In summary, the paper demonstrates a practical methodology for extracting meaningful research activity signals from potentially noisy usage data. By focusing on carefully filtered "frequent users" and leveraging comprehensive data from platforms like ADS, it's possible to establish correlations between reading behavior (downloads) and publishing behavior (publications, citations). Implementing this involves robust data acquisition and filtering pipelines, definition of user categories based on usage patterns, and various statistical analyses comparing usage and publication datasets at different levels of aggregation.
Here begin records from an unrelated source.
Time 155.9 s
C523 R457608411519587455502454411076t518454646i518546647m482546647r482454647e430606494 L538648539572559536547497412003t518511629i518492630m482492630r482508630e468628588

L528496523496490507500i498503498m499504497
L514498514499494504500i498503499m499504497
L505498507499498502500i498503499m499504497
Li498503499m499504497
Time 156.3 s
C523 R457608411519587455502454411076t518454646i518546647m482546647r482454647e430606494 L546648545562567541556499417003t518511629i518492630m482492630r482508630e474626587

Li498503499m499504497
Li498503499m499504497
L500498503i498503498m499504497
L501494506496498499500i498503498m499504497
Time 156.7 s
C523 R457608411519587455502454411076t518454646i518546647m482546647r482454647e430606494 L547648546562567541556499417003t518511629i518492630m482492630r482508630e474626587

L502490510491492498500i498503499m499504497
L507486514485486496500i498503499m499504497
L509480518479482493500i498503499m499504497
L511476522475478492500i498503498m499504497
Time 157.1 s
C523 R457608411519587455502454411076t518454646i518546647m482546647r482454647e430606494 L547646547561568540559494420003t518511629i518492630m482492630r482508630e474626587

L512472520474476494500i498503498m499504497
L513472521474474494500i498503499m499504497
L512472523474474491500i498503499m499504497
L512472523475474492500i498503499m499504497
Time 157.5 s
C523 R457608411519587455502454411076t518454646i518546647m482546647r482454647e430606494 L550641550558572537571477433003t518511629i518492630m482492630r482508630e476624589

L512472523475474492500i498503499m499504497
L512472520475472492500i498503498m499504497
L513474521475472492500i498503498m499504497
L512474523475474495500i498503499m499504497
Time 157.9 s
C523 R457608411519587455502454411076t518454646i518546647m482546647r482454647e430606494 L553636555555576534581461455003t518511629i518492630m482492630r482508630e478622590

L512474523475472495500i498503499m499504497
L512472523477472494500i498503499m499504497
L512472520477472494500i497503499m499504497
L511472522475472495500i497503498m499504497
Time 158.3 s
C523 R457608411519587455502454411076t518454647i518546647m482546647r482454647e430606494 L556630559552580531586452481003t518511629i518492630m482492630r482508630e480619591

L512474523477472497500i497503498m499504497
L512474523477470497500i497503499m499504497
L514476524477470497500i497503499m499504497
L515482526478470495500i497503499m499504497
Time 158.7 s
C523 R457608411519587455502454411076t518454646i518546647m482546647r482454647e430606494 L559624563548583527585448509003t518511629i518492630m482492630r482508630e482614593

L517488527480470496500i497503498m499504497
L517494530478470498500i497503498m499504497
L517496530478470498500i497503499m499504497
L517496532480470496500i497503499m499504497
While the specific thresholds and correlations found are tied to the astronomy domain, the overall approach of using filtered usage data as a proxy for research activity is generalizable, provided the data source and user behavior characteristics in the target domain are well understood. This offers a promising avenue for developing new, more temporally immediate indicators of research engagement compared to citation-based metrics which inherently have a time lag.